I look at Mira. "We have to assume someone heard all of that. And even the best intentioned person can royally fuck everything up."

"Standing right here," Gryfflet says, his voice sounding about ten thousand miles away.

"I didn't mean you." When I look at him, I find I've forgiven him for betraying me. He's worked himself to the bone to make amends. I try to add that warmth to my tone, but considering that the cold is chilling every cell in my body, I don't know if it works. "You've done more than anyone could ask to help, witch. Whatever happens, we'll deal."

After a beat, he swallows and takes hold of the back of a chair. "I'll be working."

"Eat something. Shower. Sleep if you can. You'll think better."

I don't think he's going to listen to me, but if I'm lucky he'll do one out of three.

Mira clasps both of her hands in front of her. "We need to do something."

I can tell the shades feel my alarm through our connection. I wish I could communicate with them in actual words. They're all together, which is a relief. Even Saturn, who usually is out prowling.
 

I open the door to the conference room, half-expecting to see a crowd of angry Mediators with swords and torches, but the corridor is empty. Which doesn't mean no one heard us.

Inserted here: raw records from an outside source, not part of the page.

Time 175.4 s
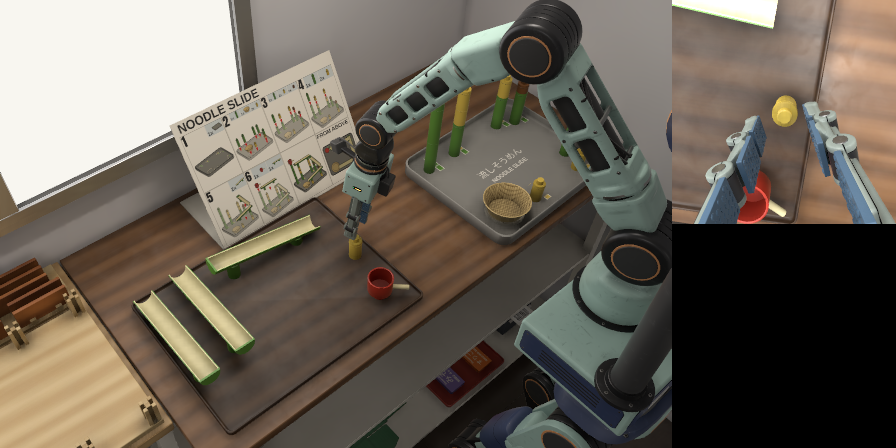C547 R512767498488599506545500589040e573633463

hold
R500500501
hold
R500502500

As we hurry toward where the shades are gathered, I can't help feeling like we may already be too late.
 

"What's wrong?" Carrick greets me at the door. They're in a large room with two doors, which makes some of the heavy cold dissipate, knowing at least there are two exits.
 

I don't have time to mince words. It won't do them any favors. The eyes of my shade family all look at me, earnest and anxious. Evis, Jax, Saturn, Mason, Sol, Luna, Miles, Carrick.
 

"Gryfflet discovered that the new batches of shades are what allowed the hellkin to gain a foothold. Apparently they're enough demon to anchor the demons to this plane." I don't have time to stop for reactions. "He was hasty with his warding of the door. Someone could have overheard him telling us."

"We need to go then," Mason says, and Saturn's nodding already.
 

Sol and Luna's minds are both full of shame and terror.